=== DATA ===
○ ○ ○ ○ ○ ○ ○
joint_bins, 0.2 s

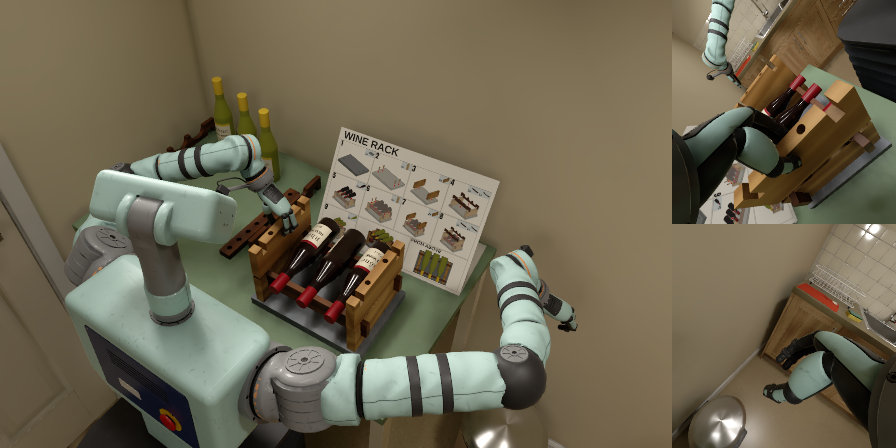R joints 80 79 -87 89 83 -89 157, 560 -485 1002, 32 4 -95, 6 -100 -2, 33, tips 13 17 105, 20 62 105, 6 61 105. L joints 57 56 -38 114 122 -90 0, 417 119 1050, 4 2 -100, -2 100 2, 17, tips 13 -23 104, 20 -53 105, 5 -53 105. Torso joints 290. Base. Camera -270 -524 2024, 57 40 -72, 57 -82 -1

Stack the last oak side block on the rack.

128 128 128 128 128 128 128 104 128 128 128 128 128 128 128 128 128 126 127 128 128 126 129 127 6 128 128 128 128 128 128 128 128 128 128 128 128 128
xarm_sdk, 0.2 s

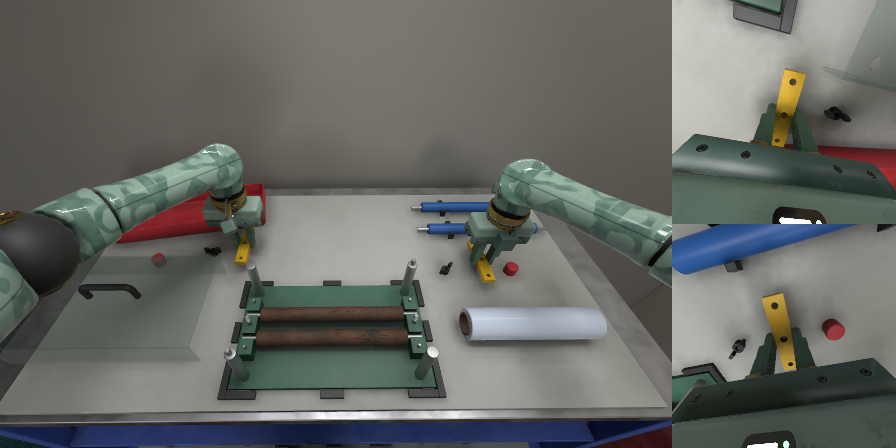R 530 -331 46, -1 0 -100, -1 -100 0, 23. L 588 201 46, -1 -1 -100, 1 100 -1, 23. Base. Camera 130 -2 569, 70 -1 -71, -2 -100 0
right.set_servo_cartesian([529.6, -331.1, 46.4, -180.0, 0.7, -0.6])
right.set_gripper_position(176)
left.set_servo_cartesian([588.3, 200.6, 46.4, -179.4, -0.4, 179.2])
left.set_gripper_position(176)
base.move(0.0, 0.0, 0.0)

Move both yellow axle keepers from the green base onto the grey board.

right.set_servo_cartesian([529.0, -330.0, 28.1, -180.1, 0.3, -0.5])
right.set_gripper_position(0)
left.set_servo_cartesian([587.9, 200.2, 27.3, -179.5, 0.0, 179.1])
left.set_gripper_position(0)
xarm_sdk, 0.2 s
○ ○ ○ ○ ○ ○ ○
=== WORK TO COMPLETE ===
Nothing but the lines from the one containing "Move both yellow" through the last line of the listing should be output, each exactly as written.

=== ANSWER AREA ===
Move both yellow axle keepers from the green base onto the grey board.

right.set_servo_cartesian([529.0, -330.0, 28.1, -180.1, 0.3, -0.5])
right.set_gripper_position(0)
left.set_servo_cartesian([587.9, 200.2, 27.3, -179.5, 0.0, 179.1])
left.set_gripper_position(0)
xarm_sdk, 0.2 s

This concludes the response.